Home / Opinion / 'Zero' may have a weak plot, but Shah Rukh Khan delivers a strong performance

'Zero' may have a weak plot, but Shah Rukh Khan delivers a strong performance

The film rides entirely on the star's charm, talent and screen presence
SRK in a scene from Zero
SRK in a scene from Zero
Source: Twitter

The Telegraph   |   Published 23.12.18, 10:55 AM

Sir — The latest venture of the badshah of Bollywood, Shah Rukh Khan, is one in a long line of films that have failed to impress the audience. But not even Khan’s staunchest critic can take away from the performance that he delivers in Zero. In fact, the film rides entirely on his charm, talent and screen presence. He plays the role of a vertically challenged man with gusto. The deftness with which Khan speaks the dialect of his character in the film bears witness to his skills as an actor. The plot of the film may be weak, not so the performance of its leading actor.

Aditya Bannerjee,


Justice at last

Sir — The Delhi High Court has convicted the Congress politician, Sajjan Kumar, in case related to the 1984 riots and sentenced him to imprisonment “for the remainder of his natural life” (“Grim face of relief after 34 years of wait”, Dec 18). The court correctly termed the 1984 riots as “a mass crime against humanity”. Kumar has moved the Supreme Court to challenge his conviction. But the Delhi High Court reached its decision after taking note of testimonials of survivors. One assumes this judgment is sound and the former member of parliament will pay for his crimes.

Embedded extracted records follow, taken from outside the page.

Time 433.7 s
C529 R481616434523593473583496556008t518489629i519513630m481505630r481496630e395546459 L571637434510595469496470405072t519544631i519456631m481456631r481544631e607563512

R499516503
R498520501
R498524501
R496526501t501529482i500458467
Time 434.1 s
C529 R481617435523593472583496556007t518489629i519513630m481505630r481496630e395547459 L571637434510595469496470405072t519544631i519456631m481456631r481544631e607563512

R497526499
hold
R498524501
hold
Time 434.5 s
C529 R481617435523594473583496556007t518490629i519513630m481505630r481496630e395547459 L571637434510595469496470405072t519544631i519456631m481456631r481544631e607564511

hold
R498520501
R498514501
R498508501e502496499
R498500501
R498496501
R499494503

I recall witnessing vestiges of the devastating riots in Bokaro, third worst hit in the nation, when I visited the city a few days after the riots on official business. It was horrifying. I strongly believe that the instigators of that violent incident must be punished without fear or favour. The apex court should hear the case at the earliest so that survivors and families of victims do not have to wait any longer for justice.

P.B. Saha,


Sir — Sajjan Kumar has received his due for the role he played in the 1984 riots. Now other culprits of various incidents of communal violence such as the ones in Gujarat, Muzaffarnagar, Sitamarhi and Bulandshahr, who are roaming free, must be given strict punishment as soon as possible. There will always be people who try to spread hatred and violence on the basis of religion, caste and political differences, aiming to reap short-term benefits in elections. But elected governments should be able to spot such anti-social elements and stop them from causing harm.

Abu Ammar,


Sir — It is heartening that the Delhi High Court convicted Sajjan Kumar, an influential Congress leader, for inciting a mob during the 1984 riots. Kumar is the first big name to face the consequences of his actions in 1984. Countless incidents of riots have taken place in India since, resulting in the death of thousands of ordinary citizens and causing huge damages to property. These culprits too must be brought to book.

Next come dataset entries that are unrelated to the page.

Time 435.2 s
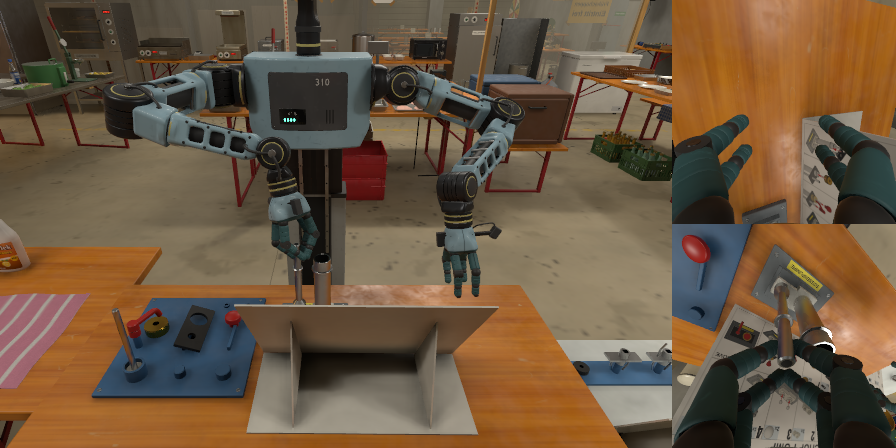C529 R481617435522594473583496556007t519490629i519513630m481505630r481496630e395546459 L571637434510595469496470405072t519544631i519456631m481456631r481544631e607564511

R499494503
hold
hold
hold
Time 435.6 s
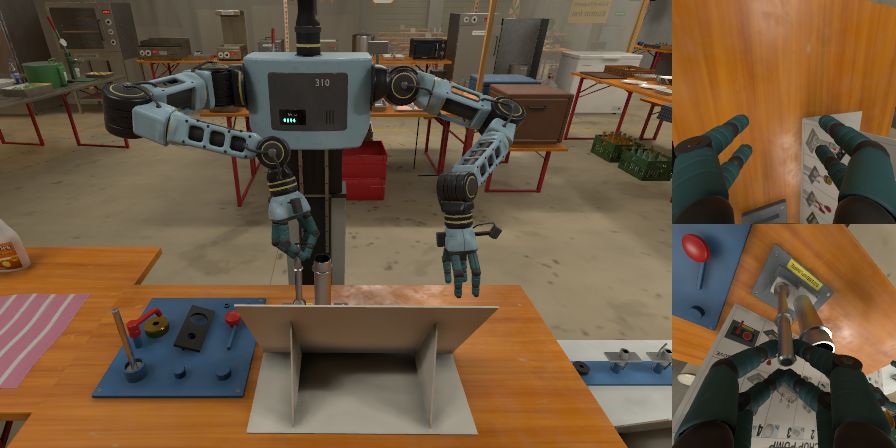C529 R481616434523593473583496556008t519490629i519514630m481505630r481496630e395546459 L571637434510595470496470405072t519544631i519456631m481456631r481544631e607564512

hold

The verdict will act as a salve for those who have suffered grave injustice compounded by years of official apathy. It is time to galvanize the legal system so that other survivors and victims do not have to wait for decades before getting justice.

Khokan Das,


Sir — The verdict of the Delhi High Court in the case against Sajjan Kumar has reaffirmed the citizens’ faith in the judiciary. But what inevitably comes to mind at this juncture is the 2002 riots in Gujarat. Violence of such enormous scale cannot happen without the tacit support of the State. Proper enquiry should be committed into that incident too. Earlier probes have come under the shadow of doubt owing to incidents like execution of witnesses and so on. If powerful leaders are found guilty, they should be punished, irrespective of the position they hold.

Handing out exemplary punishment to perpetrators of communal riots would perhaps also free the country from the spectre of communal violence, religious fanaticism, lynching in the name of cow protection and heinous crimes against the minorities. The past four years with a person accused of communal violence at the helm has only encouraged the saffron brigade to run amok and wreak havoc throughout the country.